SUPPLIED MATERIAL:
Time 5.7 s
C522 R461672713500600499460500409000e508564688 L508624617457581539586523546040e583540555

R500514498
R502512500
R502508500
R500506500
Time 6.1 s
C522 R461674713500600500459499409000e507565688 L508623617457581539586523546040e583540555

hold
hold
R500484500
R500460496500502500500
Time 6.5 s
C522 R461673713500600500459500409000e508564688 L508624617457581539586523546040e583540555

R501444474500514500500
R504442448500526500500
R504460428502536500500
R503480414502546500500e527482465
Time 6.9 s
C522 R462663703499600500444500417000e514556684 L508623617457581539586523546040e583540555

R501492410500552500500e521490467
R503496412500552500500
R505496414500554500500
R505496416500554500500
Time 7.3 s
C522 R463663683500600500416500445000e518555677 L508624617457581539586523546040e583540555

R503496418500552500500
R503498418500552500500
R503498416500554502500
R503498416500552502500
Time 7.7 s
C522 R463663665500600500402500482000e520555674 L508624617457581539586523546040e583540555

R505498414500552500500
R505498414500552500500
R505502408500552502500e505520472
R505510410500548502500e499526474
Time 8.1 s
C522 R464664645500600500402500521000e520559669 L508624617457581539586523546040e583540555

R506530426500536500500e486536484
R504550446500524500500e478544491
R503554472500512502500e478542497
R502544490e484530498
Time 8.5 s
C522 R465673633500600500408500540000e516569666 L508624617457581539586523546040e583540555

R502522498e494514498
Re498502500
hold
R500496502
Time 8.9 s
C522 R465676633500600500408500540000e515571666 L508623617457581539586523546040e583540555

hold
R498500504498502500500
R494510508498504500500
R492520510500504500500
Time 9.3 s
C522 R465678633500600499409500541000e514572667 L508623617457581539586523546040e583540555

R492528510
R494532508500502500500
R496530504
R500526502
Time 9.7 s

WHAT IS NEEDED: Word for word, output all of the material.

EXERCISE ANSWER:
Time 5.7 s
C522 R461672713500600499460500409000e508564688 L508624617457581539586523546040e583540555

R500514498
R502512500
R502508500
R500506500
Time 6.1 s
C522 R461674713500600500459499409000e507565688 L508623617457581539586523546040e583540555

hold
hold
R500484500
R500460496500502500500
Time 6.5 s
C522 R461673713500600500459500409000e508564688 L508624617457581539586523546040e583540555

R501444474500514500500
R504442448500526500500
R504460428502536500500
R503480414502546500500e527482465
Time 6.9 s
C522 R462663703499600500444500417000e514556684 L508623617457581539586523546040e583540555

R501492410500552500500e521490467
R503496412500552500500
R505496414500554500500
R505496416500554500500
Time 7.3 s
C522 R463663683500600500416500445000e518555677 L508624617457581539586523546040e583540555

R503496418500552500500
R503498418500552500500
R503498416500554502500
R503498416500552502500
Time 7.7 s
C522 R463663665500600500402500482000e520555674 L508624617457581539586523546040e583540555

R505498414500552500500
R505498414500552500500
R505502408500552502500e505520472
R505510410500548502500e499526474
Time 8.1 s
C522 R464664645500600500402500521000e520559669 L508624617457581539586523546040e583540555

R506530426500536500500e486536484
R504550446500524500500e478544491
R503554472500512502500e478542497
R502544490e484530498
Time 8.5 s
C522 R465673633500600500408500540000e516569666 L508624617457581539586523546040e583540555

R502522498e494514498
Re498502500
hold
R500496502
Time 8.9 s
C522 R465676633500600500408500540000e515571666 L508623617457581539586523546040e583540555

hold
R498500504498502500500
R494510508498504500500
R492520510500504500500
Time 9.3 s
C522 R465678633500600499409500541000e514572667 L508623617457581539586523546040e583540555

R492528510
R494532508500502500500
R496530504
R500526502
Time 9.7 s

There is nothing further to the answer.